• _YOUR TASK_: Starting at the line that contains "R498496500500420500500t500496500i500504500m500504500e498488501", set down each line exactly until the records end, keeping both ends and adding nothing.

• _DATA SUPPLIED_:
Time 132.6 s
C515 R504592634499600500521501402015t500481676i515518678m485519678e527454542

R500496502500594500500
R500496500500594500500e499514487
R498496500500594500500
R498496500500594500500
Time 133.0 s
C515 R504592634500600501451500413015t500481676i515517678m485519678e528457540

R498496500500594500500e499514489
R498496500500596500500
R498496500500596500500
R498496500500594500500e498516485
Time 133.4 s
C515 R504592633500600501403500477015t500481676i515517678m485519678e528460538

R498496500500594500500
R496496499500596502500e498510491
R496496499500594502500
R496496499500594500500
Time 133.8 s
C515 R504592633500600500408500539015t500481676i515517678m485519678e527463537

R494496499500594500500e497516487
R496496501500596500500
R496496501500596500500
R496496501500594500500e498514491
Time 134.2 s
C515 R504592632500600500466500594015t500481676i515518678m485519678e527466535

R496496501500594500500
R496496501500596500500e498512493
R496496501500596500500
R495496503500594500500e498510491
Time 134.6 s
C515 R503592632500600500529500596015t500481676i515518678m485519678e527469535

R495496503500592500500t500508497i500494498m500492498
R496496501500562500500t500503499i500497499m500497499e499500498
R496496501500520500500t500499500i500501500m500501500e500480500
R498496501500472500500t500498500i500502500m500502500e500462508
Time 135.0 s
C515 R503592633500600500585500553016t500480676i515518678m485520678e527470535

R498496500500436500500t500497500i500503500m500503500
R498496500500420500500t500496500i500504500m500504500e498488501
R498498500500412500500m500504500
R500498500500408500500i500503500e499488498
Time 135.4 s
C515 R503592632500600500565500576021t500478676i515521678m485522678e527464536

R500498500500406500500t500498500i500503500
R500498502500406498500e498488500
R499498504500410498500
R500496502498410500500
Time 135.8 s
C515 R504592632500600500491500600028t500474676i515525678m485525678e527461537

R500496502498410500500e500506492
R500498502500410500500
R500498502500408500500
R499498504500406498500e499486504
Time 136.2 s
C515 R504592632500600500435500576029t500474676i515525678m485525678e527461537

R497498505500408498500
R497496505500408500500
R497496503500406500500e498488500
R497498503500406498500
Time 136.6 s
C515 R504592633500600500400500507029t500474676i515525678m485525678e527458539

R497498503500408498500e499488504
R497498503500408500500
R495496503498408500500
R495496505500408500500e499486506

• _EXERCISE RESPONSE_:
R498496500500420500500t500496500i500504500m500504500e498488501
R498498500500412500500m500504500
R500498500500408500500i500503500e499488498
Time 135.4 s
C515 R503592632500600500565500576021t500478676i515521678m485522678e527464536

R500498500500406500500t500498500i500503500
R500498502500406498500e498488500
R499498504500410498500
R500496502498410500500
Time 135.8 s
C515 R504592632500600500491500600028t500474676i515525678m485525678e527461537

R500496502498410500500e500506492
R500498502500410500500
R500498502500408500500
R499498504500406498500e499486504
Time 136.2 s
C515 R504592632500600500435500576029t500474676i515525678m485525678e527461537

R497498505500408498500
R497496505500408500500
R497496503500406500500e498488500
R497498503500406498500
Time 136.6 s
C515 R504592633500600500400500507029t500474676i515525678m485525678e527458539

R497498503500408498500e499488504
R497498503500408500500
R495496503498408500500
R495496505500408500500e499486506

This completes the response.